Houston, Texas Energy & Marine

Massachusetts, Boston Energy & Renewables

==Sponsorship==
Sports

- Alpe d'HuZes. In 2012, Atlas Professionals made its debut at the event. Over 35,000 Euros were collected for the Dutch Cancer Society. The year after, the company collected more than 50,000 for the charity fund.
- AZ. The role of René Neelissen (member of Atlas Professionals' Executive Committee) as chairman of AZ's Supervisory Board, led to Atlas' sponsorship of this Dutch football club.
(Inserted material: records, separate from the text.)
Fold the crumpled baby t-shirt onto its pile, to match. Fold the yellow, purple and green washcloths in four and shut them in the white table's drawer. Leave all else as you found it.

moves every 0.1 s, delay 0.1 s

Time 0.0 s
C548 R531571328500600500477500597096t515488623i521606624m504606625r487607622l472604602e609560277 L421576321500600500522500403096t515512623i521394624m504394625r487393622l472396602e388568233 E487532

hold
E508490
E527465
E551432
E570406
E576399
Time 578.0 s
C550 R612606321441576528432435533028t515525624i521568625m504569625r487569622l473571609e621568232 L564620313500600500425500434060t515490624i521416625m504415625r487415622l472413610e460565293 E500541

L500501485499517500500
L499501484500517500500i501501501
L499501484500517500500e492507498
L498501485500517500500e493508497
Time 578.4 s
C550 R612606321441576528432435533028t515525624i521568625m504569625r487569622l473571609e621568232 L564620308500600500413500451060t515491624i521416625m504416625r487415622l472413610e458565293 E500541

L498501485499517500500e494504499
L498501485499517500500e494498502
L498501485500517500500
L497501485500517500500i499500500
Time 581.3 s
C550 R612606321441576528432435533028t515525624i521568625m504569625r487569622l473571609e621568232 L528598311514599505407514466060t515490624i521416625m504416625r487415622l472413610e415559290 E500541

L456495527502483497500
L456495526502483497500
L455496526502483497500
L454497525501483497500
Since 2013, the company has seats within the AZ Offshore Energy Business Unit.
- Harlingen-Terschelling Sloepenroeirace. This yearly rowing event takes place on the Dutch Waddenzee. For more than 30 years, Atlas Professionals sponsors both the event, and the STC rowing team from the Maritime Academy in Rotterdam.
- North Sea Energy Soccer Cup. Various companies within the oil and gas industry come together on this yearly soccer event. Atlas Professionals started sponsoring the Cup in 2013.
- Sliedrecht Sport, first female A-league team. In 2012, and 2013, the female team of Sliedrecht Sport won the Dutch championships. Atlas Professionals started sponsoring the team in 2013.

Other
- Stichting Pastoraat Werkers Overzee. Atlas financially supports this foundation that focuses on improving the wellbeing of Dutch employees who works overseas.